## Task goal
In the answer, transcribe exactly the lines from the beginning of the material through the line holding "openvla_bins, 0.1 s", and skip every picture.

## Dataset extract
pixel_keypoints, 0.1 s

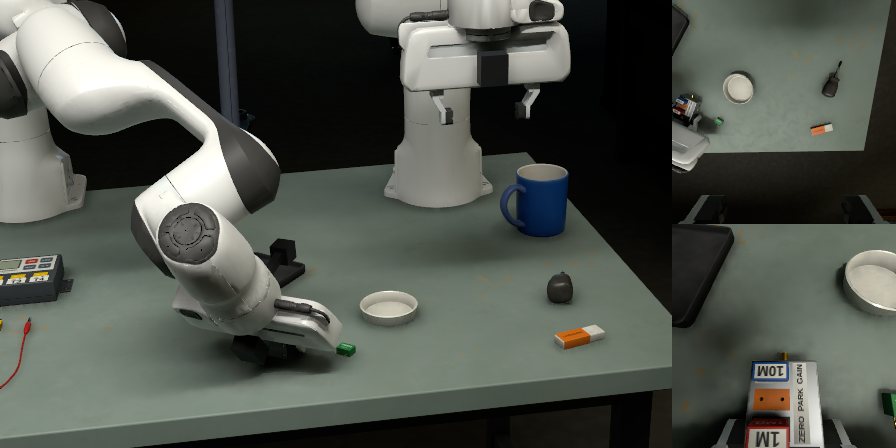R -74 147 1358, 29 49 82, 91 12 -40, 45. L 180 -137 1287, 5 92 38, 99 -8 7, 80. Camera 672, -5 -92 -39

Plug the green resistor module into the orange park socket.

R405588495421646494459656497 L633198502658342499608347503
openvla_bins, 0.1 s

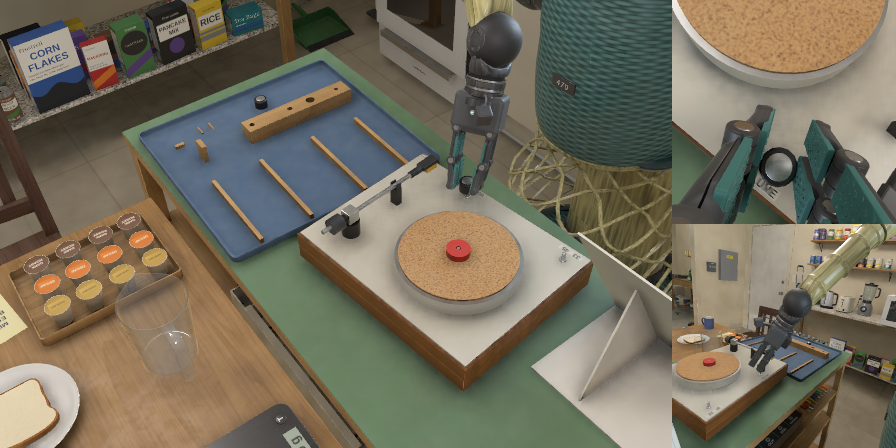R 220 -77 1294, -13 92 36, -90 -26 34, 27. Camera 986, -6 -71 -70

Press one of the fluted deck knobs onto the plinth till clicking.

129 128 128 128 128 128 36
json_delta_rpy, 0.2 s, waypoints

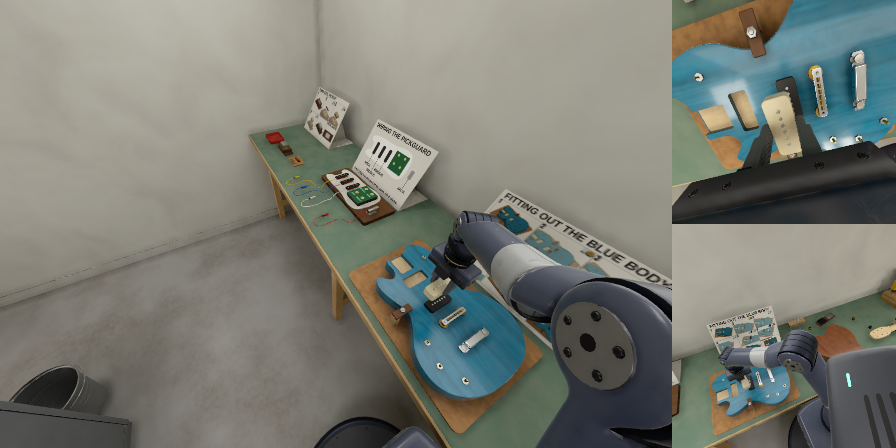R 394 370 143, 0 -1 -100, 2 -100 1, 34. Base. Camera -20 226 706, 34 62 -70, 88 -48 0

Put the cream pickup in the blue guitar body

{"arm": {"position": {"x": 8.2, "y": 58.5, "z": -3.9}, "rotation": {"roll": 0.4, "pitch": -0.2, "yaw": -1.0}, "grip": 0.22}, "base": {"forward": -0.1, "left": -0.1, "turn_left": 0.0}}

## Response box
pixel_keypoints, 0.1 s

R -74 147 1358, 29 49 82, 91 12 -40, 45. L 180 -137 1287, 5 92 38, 99 -8 7, 80. Camera 672, -5 -92 -39

Plug the green resistor module into the orange park socket.

R405588495421646494459656497 L633198502658342499608347503
openvla_bins, 0.1 s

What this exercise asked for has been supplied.